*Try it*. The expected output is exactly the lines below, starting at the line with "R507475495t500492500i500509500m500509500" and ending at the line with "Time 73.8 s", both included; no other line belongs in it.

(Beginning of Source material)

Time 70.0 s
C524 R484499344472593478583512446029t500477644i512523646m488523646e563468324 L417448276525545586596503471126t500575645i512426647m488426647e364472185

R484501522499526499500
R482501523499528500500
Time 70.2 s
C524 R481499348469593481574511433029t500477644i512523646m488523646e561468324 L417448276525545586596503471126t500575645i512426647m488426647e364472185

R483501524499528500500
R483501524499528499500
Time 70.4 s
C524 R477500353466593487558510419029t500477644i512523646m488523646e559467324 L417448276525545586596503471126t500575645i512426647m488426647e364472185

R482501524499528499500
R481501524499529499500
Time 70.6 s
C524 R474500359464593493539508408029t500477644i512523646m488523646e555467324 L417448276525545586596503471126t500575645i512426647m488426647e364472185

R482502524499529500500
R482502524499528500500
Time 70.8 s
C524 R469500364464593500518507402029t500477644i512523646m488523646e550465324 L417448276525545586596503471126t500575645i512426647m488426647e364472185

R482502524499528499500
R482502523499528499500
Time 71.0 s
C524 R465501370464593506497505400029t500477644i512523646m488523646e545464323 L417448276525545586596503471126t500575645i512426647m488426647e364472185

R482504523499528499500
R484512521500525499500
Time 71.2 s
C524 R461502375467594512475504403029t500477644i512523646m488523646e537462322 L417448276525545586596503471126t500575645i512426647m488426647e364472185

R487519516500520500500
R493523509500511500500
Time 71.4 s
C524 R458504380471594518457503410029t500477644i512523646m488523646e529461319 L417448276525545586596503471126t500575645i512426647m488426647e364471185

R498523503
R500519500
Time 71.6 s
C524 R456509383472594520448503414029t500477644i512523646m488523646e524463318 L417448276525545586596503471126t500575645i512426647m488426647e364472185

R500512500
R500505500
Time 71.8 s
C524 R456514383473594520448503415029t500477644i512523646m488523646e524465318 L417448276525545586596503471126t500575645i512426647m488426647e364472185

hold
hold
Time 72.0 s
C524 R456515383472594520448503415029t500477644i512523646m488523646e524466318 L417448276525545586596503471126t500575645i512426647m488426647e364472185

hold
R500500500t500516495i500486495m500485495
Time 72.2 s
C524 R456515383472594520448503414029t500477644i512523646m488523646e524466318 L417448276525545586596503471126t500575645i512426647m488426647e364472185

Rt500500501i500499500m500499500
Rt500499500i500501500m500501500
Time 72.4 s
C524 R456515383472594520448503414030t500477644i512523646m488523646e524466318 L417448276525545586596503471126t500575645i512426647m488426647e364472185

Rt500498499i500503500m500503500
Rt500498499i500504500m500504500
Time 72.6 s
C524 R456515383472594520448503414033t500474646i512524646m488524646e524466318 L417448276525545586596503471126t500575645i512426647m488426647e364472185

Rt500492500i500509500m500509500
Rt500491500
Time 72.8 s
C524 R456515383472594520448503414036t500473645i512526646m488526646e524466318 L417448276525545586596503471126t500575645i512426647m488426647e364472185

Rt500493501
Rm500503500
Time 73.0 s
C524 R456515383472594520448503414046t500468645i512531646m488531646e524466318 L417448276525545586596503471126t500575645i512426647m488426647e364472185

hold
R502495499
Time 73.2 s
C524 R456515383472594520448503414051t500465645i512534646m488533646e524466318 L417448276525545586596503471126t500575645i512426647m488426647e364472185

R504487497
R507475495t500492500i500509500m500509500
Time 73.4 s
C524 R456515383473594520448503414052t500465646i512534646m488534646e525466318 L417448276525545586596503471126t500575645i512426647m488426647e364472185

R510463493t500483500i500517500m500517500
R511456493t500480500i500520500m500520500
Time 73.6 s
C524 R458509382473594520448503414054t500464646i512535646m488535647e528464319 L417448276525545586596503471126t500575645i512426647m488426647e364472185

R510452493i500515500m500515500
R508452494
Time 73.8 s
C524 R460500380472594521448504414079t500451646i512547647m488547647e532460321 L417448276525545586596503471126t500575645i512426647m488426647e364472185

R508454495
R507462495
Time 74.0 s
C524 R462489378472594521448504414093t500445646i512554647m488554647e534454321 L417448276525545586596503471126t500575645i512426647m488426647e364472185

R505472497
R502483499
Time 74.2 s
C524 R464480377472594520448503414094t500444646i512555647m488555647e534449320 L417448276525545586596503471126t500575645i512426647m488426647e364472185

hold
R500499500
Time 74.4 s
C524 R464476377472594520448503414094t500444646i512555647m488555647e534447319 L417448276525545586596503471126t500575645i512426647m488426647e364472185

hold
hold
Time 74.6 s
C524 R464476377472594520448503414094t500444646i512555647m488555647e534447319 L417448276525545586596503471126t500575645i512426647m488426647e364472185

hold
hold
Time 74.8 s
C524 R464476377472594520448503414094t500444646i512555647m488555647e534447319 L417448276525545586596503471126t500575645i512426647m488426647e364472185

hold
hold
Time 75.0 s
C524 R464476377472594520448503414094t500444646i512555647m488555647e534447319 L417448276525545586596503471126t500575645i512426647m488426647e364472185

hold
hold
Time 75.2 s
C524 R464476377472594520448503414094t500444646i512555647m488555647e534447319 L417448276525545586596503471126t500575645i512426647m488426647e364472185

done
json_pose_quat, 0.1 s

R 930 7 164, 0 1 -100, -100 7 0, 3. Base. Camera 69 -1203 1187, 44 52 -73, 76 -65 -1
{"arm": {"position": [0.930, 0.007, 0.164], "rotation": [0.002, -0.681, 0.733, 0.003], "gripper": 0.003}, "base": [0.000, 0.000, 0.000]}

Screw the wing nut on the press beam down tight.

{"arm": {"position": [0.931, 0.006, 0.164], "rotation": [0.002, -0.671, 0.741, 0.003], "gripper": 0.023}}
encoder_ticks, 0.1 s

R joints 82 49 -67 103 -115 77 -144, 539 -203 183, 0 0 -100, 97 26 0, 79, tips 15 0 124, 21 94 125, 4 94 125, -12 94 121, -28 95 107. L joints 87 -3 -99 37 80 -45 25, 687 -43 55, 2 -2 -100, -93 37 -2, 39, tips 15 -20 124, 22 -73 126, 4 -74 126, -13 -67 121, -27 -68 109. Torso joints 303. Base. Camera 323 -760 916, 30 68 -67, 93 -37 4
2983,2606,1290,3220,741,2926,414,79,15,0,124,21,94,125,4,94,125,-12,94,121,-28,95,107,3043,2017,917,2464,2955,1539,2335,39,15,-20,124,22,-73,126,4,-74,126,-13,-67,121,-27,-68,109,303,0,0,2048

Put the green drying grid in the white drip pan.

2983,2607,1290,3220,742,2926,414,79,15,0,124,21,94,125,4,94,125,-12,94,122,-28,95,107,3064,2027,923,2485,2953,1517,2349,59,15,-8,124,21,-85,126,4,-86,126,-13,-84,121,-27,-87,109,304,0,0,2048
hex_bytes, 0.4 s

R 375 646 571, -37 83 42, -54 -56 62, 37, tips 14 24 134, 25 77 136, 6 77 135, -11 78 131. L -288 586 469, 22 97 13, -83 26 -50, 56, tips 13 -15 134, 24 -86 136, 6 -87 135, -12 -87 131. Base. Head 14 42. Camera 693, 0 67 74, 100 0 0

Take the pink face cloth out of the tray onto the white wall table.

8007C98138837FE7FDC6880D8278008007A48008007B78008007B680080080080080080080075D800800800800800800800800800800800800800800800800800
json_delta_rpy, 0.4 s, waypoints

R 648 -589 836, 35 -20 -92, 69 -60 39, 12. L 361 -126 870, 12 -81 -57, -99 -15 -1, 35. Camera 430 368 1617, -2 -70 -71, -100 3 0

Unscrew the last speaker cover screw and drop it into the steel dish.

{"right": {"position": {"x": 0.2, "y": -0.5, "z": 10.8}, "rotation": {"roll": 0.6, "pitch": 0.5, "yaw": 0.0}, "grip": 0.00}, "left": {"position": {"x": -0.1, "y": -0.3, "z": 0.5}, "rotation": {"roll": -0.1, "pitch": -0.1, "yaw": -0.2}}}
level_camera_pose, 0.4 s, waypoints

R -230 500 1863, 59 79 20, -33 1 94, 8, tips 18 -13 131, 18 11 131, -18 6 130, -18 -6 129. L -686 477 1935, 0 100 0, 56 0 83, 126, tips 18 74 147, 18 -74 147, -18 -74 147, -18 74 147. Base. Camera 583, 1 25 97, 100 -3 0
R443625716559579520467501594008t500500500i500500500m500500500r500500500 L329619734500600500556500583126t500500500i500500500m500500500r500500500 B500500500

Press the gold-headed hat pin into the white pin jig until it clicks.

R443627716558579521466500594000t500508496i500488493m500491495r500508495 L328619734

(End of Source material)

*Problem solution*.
R507475495t500492500i500509500m500509500
Time 73.4 s
C524 R456515383473594520448503414052t500465646i512534646m488534646e525466318 L417448276525545586596503471126t500575645i512426647m488426647e364472185

R510463493t500483500i500517500m500517500
R511456493t500480500i500520500m500520500
Time 73.6 s
C524 R458509382473594520448503414054t500464646i512535646m488535647e528464319 L417448276525545586596503471126t500575645i512426647m488426647e364472185

R510452493i500515500m500515500
R508452494
Time 73.8 s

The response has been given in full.